Spotlight on Career and Technical Education Programs at Pleasant Ridge High School


Posted Date: 02/06/2017

     This month’s spotlight on CTE (Career and Technical Education) programs offered at Pleasant Ridge High School features sophomore Norman Highfill and Gary Silvers’ Animal Science Pathway.  Norman has been very involved in the Agriculture Education program at the high school, having taken Intro to Agriculture and Weldingas a freshman and he is currently enrolled in Animal Science and Advanced Welding.  He has also participated in several Career Development Events (CDE), which in everyday language are the judging contests the PRHS FFA chapter has been so successful in over the years.  Norman, only in his second year of judging at the high school level, has been recognized for his judging skills.

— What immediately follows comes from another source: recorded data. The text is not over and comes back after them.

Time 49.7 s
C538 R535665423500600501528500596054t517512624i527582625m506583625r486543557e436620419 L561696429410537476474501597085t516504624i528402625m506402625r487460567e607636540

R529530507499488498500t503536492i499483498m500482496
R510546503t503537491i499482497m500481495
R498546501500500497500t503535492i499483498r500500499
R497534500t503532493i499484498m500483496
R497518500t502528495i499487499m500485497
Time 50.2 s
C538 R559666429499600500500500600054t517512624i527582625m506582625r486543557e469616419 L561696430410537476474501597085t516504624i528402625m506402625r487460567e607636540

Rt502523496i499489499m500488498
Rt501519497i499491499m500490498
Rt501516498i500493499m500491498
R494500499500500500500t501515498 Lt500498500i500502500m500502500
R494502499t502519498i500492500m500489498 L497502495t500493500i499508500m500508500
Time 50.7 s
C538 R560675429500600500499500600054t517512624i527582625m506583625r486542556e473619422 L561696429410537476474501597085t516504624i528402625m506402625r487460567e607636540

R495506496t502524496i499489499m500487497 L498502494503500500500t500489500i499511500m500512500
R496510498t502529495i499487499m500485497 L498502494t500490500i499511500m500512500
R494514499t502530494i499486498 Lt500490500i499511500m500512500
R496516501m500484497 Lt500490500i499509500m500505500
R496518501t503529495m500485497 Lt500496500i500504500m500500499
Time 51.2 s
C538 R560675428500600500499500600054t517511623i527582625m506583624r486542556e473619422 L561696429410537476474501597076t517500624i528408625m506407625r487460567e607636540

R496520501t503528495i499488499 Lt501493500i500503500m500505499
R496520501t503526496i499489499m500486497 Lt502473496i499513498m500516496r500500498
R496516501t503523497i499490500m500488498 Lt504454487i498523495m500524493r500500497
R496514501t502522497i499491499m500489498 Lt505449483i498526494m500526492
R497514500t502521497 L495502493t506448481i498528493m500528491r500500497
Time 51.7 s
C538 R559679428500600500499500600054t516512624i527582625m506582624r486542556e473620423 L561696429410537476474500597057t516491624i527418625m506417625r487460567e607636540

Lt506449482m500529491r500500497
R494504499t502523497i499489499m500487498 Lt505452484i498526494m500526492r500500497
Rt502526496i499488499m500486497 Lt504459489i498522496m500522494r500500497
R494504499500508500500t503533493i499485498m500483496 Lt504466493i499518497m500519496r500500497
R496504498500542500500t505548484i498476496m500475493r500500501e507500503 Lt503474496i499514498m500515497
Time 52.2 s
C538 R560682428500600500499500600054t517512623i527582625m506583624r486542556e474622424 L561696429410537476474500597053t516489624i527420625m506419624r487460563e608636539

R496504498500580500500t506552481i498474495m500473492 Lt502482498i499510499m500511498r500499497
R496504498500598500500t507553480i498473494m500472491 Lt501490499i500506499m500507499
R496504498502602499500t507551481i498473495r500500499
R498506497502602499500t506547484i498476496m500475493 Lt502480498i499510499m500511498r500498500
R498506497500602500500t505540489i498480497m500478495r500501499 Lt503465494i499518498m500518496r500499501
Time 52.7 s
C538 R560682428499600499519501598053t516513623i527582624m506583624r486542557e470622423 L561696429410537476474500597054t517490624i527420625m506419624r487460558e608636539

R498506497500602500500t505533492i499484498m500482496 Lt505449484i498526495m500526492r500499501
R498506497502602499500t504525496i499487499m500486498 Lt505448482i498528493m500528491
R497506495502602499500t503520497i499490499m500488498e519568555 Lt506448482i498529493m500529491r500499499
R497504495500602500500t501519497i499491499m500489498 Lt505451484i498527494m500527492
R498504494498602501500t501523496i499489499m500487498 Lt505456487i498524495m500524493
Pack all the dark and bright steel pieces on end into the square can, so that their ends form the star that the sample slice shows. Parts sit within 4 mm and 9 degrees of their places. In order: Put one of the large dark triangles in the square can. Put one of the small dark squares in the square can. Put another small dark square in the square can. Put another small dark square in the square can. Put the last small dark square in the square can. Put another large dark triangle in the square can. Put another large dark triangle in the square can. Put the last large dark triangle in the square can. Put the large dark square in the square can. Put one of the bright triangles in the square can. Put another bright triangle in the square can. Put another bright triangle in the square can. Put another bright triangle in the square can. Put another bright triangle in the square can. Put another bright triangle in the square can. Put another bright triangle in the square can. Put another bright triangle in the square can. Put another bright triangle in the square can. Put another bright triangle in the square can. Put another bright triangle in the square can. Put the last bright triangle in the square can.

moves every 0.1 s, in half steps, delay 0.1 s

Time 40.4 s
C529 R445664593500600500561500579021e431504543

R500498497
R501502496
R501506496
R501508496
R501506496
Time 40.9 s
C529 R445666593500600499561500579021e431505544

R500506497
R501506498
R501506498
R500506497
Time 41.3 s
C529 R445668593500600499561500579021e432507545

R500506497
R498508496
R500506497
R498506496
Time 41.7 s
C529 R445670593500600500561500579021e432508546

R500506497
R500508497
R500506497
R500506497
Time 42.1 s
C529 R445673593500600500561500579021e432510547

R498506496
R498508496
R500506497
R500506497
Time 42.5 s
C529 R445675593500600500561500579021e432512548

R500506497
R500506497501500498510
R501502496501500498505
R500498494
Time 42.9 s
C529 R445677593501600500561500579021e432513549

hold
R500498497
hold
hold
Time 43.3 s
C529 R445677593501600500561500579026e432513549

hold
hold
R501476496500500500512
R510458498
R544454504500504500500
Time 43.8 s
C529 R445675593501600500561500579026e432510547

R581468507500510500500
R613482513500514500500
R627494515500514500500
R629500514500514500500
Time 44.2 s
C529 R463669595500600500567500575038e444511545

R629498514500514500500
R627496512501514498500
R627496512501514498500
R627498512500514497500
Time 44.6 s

     Norman has indicated he would like to run a feedlot when he completes his formal education. Norman assists his father with the day-to-day running of the family farm where they have approximately 80 head of cattle.  Norman will be able to utilize the skills he has acquired in the classes within the Animal Science Pathway.  For a student, such as Norman, to be a Pathway Completer, he has to take an Introductory Level course (Intro to Agriculture), a Technical Level course (Animal Science) and an Application Level course (he will choose from Advanced Animal Science, Ag Business Management, or an Ag Internship course).  

     To pursue his interest in becoming a feedlot manager, it will benefit Norman to continue his education past high school.  With the courses available through theAnimal Science Pathway at PRHS, Norman can qualify for college credit from a community college. These credits can be transferred to a four-year college or university where he can obtain a degree in Animal Science, with an emphasis in Livestock Nutrition, something he wants to pursue for his career goals. 

     The opportunities that Norman, and other students with similar interests, have at Pleasant Ridge High School will help our students accomplish their career goals.  All of the coursework needed to complete the Pathway is offered at the high school and Norman’s involvement with CDE’s will enhance his chances of getting scholarship offers that will reduce the financial responsibilities on him and his family. 

     There are a significant number of majors, and job opportunities, for students who are interested in the Agriculture field. To be specific, out of the 22 million people who directly work within the agricultural industry only 2 million are actively involved in "farming" on a daily basis (Bureau of Labor Statistics). The vast majority work as either food/agricultural scientists or in business related careers, such as marketing and merchandising. Through the courses offered through the Animal Science Pathway, as well as the other pathways in place at PRHS, students are allowed to discover what they may want to do after graduation from high school.